Myocarditis in this age group followed the same pattern seen in adults, concentrated in male adolescents after dose two. The rate was 0.037% among those who received two Pfizer doses and higher at 0.529% among those who received two Moderna doses, reinforcing why Pfizer has generally been the preferred option for younger age groups.
People With Autoimmune Conditions
If you have an autoimmune disease like rheumatoid arthritis, lupus, Hashimoto’s thyroiditis, or inflammatory bowel disease, you may wonder whether a booster could trigger a flare. A large study analyzing tens of thousands of patients across more than a dozen autoimmune conditions found that adverse events tended to cluster in the first week after vaccination, with another, smaller bump appearing after the sixth week. This pattern held across conditions.
The study found a consistent female predominance in reported adverse events, which tracks with the fact that autoimmune diseases themselves are more common in women. Serious outcomes like hospitalization were predictable based on factors like age, sex, and dose number, suggesting that most people with autoimmune conditions can anticipate their risk with reasonable accuracy by discussing their specific situation with their care team.
How Safety Monitoring Works
COVID vaccines have been tracked through multiple overlapping systems. The national adverse event reporting system collects reports from anyone, healthcare providers and patients alike, and flags potential safety signals. A separate app-based system allowed millions of vaccinated people to log their symptoms daily in the week following each dose, creating a real-time picture of common reactions. Additional monitoring through large health insurance databases and hospital networks provided yet another layer of oversight.
Several of these systems were built specifically for the pandemic and added capabilities that didn’t exist for previous vaccines. The result is that COVID boosters have more post-market safety data behind them than any vaccine in history. As of mid-2025, the FDA has advised manufacturers to update the fall 2025-2026 formula to target the JN.1 lineage of the virus, preferentially using the LP.8.1 strain, and continues to monitor both safety and effectiveness on an ongoing basis.

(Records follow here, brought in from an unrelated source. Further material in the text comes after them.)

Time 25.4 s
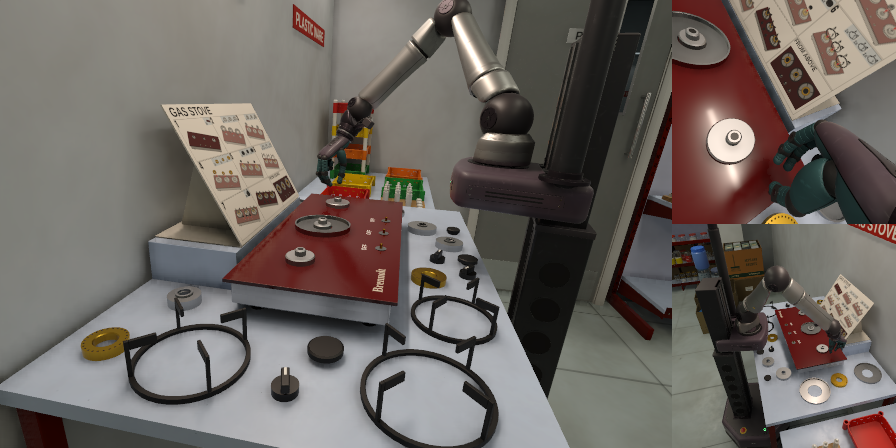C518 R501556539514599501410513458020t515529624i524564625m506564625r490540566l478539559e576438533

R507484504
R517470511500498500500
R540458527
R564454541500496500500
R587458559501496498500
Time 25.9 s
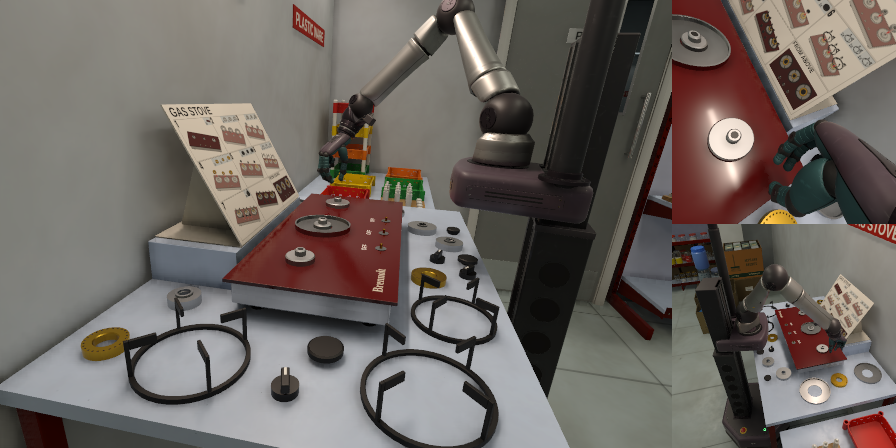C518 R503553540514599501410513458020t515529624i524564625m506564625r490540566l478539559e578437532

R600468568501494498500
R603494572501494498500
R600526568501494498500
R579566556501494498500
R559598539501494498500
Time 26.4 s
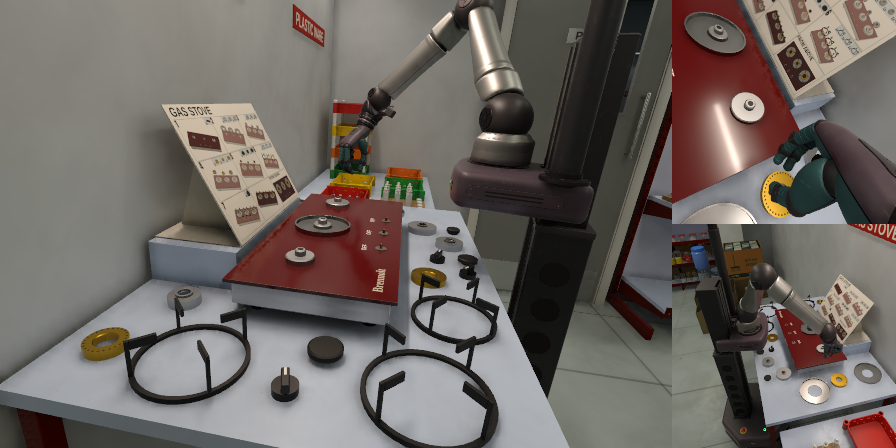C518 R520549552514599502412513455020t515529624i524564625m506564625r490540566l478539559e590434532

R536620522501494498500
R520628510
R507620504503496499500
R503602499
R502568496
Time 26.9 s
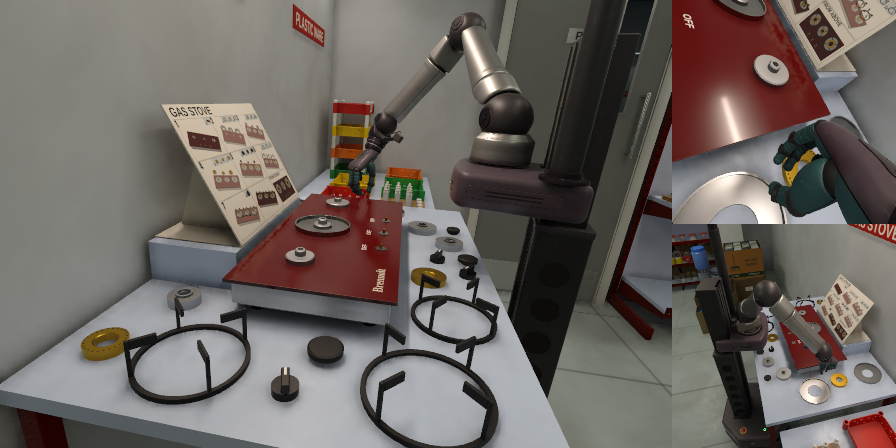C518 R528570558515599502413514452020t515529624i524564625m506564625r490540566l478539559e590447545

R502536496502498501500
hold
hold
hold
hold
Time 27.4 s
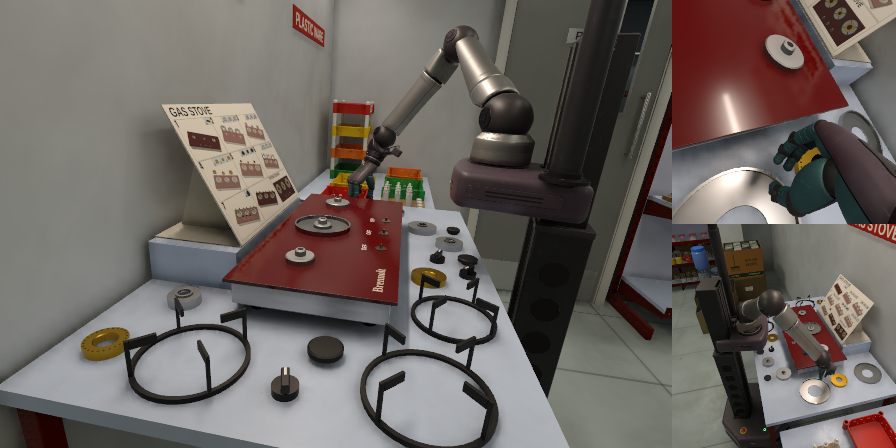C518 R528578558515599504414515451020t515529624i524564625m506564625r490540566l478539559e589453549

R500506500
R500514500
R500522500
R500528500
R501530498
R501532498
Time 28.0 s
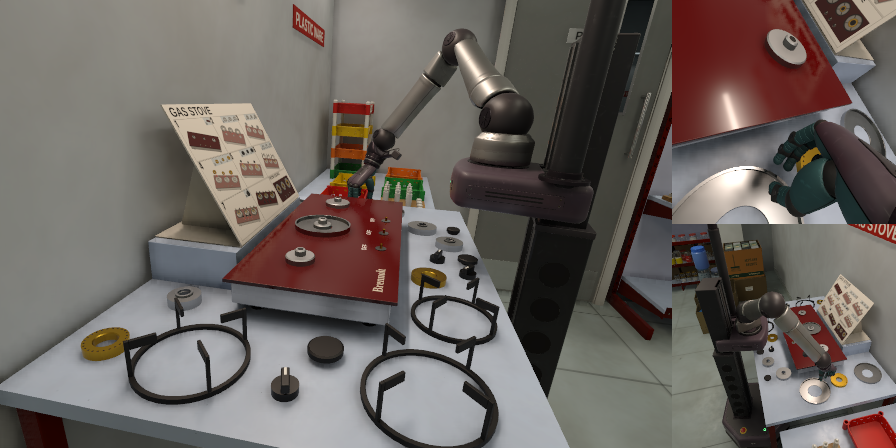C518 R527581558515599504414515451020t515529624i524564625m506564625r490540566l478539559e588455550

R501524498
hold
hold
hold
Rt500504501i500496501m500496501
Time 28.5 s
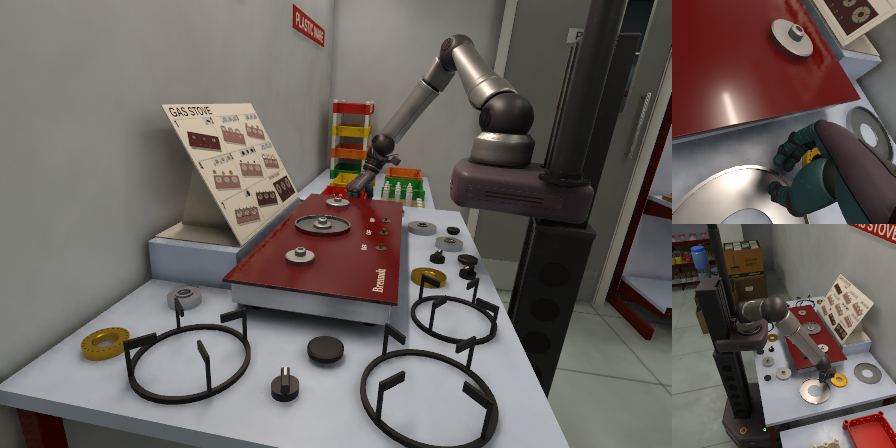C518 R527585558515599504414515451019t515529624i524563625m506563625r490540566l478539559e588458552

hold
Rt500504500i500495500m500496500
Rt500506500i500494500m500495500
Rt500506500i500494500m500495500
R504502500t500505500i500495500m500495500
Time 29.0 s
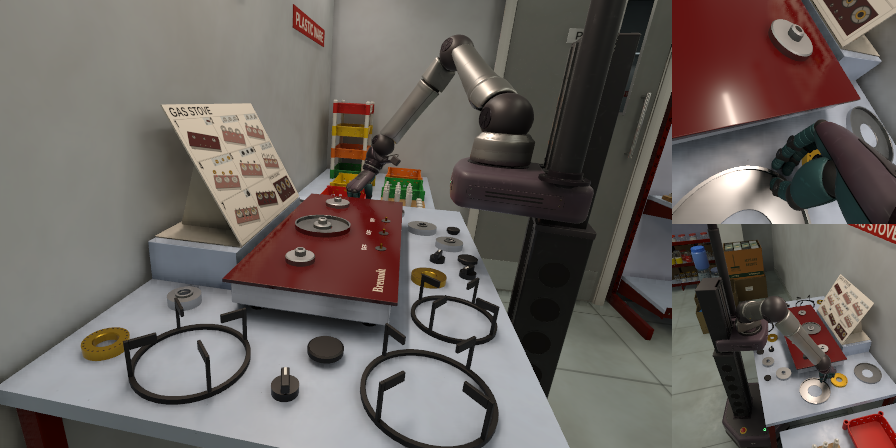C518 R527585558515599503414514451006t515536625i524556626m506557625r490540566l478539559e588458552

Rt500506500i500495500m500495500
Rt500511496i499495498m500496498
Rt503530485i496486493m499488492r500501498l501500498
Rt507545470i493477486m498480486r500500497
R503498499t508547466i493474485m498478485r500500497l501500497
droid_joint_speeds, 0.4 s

Serious Events Are Rare Overall
Of nearly 40,000 adverse event reports submitted to the national reporting system after mRNA boosters in adults, 92.4% were classified as non-serious. The remaining 7.6% classified as serious included any event resulting in hospitalization, disability, or death, but “reported” does not mean “caused by.” The reporting system captures events that happen after vaccination regardless of whether the vaccine was responsible, and each serious report is investigated individually.
The overall pattern across millions of doses, multiple monitoring systems, and years of follow-up is consistent: COVID boosters carry a small risk of short-lived side effects for most people, a very small risk of myocarditis concentrated in young men, and an extremely small risk of other serious events. For the vast majority of people, the safety profile is comparable to other routine vaccines.